In both cases, the word “delicate” invokes a balance that must be taken care of so as not to break it, so as not to let it get worse, if weak, or not to ruin it, if beautiful.

On the other hand we may also ask why the Torah has chosen to describe Leah according to her eyes. The word “eye”, in all its forms, appears about two hundred times in the Torah. Only in about ten of these it refers to the actual vision organ, the physical eye. In the other 190 instances the word “eye” refers to “sight”, “appearance” and “opinion”; it refers, then, to the perception of reality.
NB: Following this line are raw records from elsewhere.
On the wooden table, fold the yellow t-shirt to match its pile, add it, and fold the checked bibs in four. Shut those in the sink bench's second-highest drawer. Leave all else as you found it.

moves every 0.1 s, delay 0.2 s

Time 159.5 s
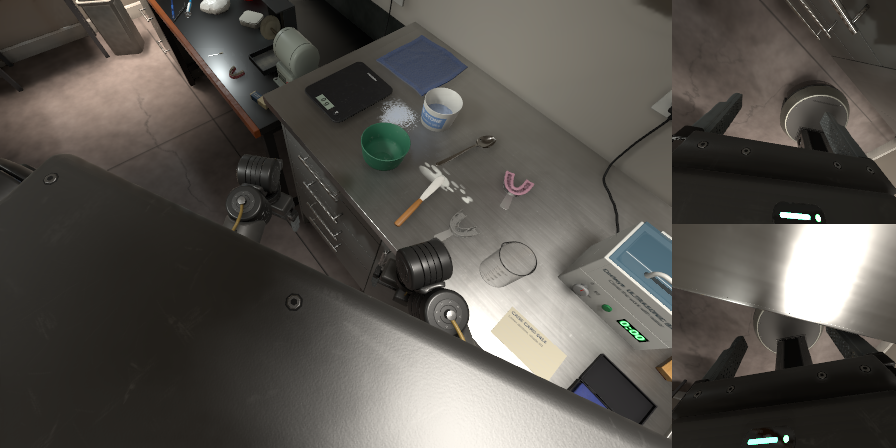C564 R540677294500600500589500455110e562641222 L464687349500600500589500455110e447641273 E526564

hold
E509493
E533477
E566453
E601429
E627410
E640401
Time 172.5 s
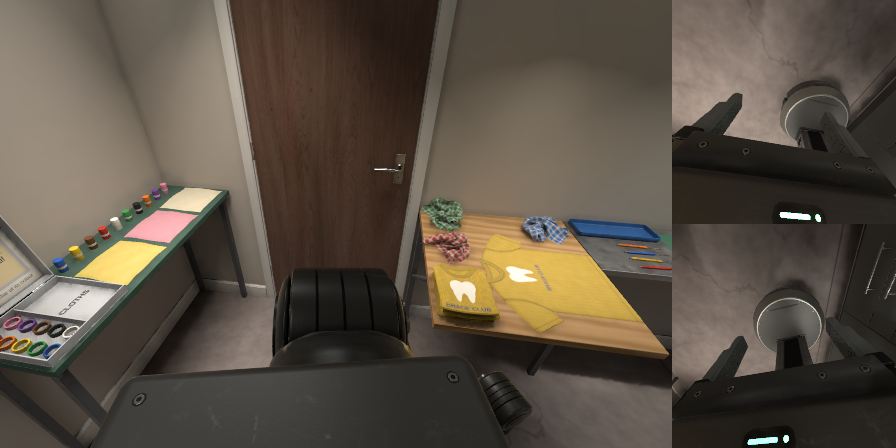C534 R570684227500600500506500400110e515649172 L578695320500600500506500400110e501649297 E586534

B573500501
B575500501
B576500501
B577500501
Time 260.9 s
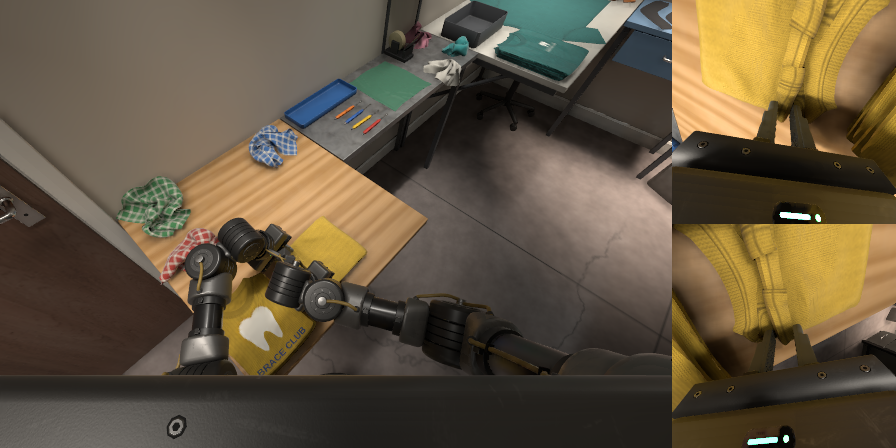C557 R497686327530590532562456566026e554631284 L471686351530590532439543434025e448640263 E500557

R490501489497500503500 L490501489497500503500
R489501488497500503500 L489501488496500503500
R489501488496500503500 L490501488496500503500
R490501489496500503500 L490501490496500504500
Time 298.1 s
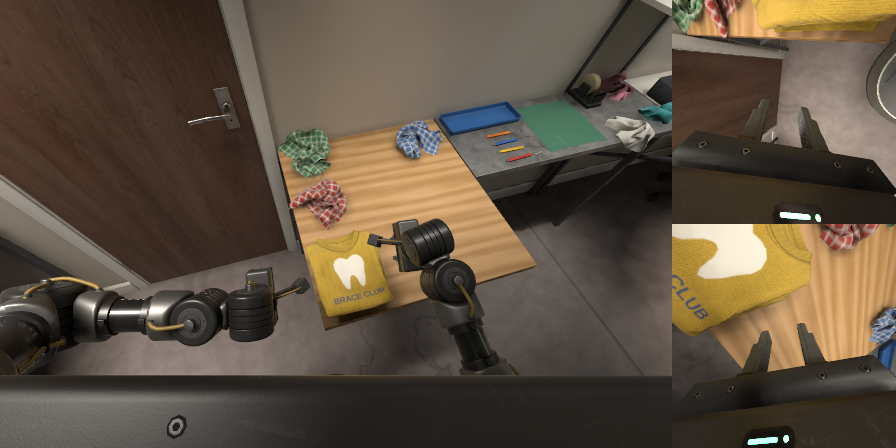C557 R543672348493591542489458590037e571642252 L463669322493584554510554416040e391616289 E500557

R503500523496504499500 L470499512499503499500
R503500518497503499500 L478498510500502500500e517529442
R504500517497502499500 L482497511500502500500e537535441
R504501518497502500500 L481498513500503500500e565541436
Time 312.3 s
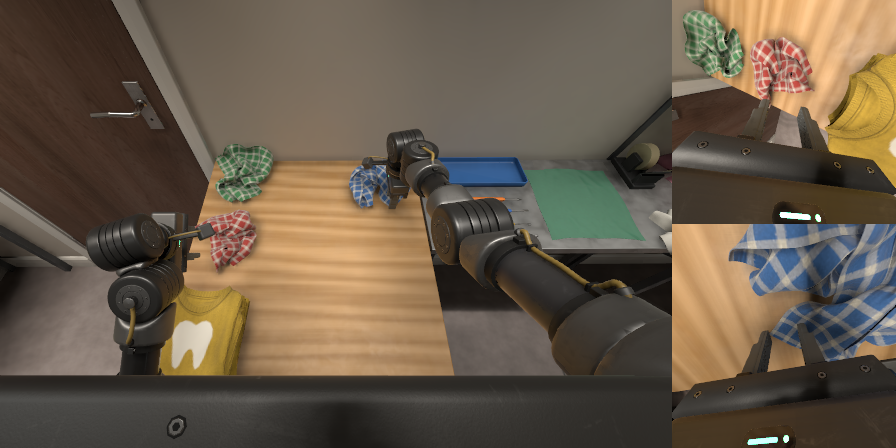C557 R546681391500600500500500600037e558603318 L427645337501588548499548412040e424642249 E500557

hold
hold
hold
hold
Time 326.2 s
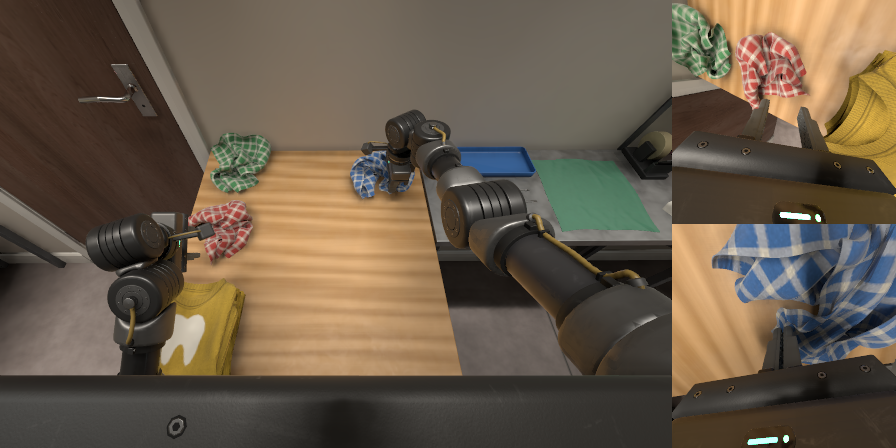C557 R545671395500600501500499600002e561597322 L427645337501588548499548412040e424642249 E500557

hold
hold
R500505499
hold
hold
For example, “he raised his eyes” refers to sight; “it stays the same” [lit. “it stays in its eyes”] refers to appearance; “it is good in his eyes” or “he found favor in his eyes” refers to opinion.

Let’s go back to Leah. It may be that the Torah does not speak about her physical eyes, but rather her way to perceive the world, her way to see. Leah had a very delicate, fragile, sensitive way to perceive reality.

“He loved Rachel, too, more than Leah” (Gen. 29:30). Since the text says “too” it implies that he adds the love for Rachel to his love for Leah. Radak (Rabbi David Kimhi, Narbonne 12th-13th centuries) explains: “this announces that he also loved Leah, even though he had not chosen her at the beginning to be his wife, but he loved her as a man loves his wife. He just loved Rachel more” (commentary on Gen. 29:30)

Yaakov loved her, but she did not perceive it: Yaakov’s love of his other woman, Rachel, made Leah perceive herself as hated. “The Lord saw that Leah was hated” (Gen. 29:31) and Radak explains that “Yaakov did not hate her, but loved her. Since he loved Rachel more, she thinks herself hated; i.e. that compared to Rachel she was hated” (commentary on Gen. 29:31).

It is as if she said “if he does not love only me, if it is not me the most loved one, the only explanation is that I am hated”. This feeling tainted her very existence. God offered her the possibilities of feeling different, of strengthening her self-esteem by giving birth, by creating new life. But Leah saw herself always as “the hated one”. Without the ability of feeling his husband’s love, she entered an existential struggle against her sister Rachel and against her own existence. Every child she bore had the imprint of this struggle: Reuven “because God saw [raah] my suffering”; Shimon “because God heard [shama] that I am hated”; Levi because “this time my husband will join me [yelave]. Only with the fourth child she calms down a bit and proclaims “this time I will thank [odeh] God” and therefore he was called Yehudah. But then, again, she continues her competition with Rachel without seeing, appreciating, perceiving the love that existed in Yaakov.

Through Leah’s life and her fragile perception, the Torah poses before us the possibility of learning to transcend our own fragile perception, so as to see the world beyond our own limitations, so as not to let us base our conclusions about ourselves on the competition with our fellows.

“Leah’s eyes were delicate”. And what about ours? It is upon us to make them either weak or beautiful, it is upon us to make our perception either negative or positive.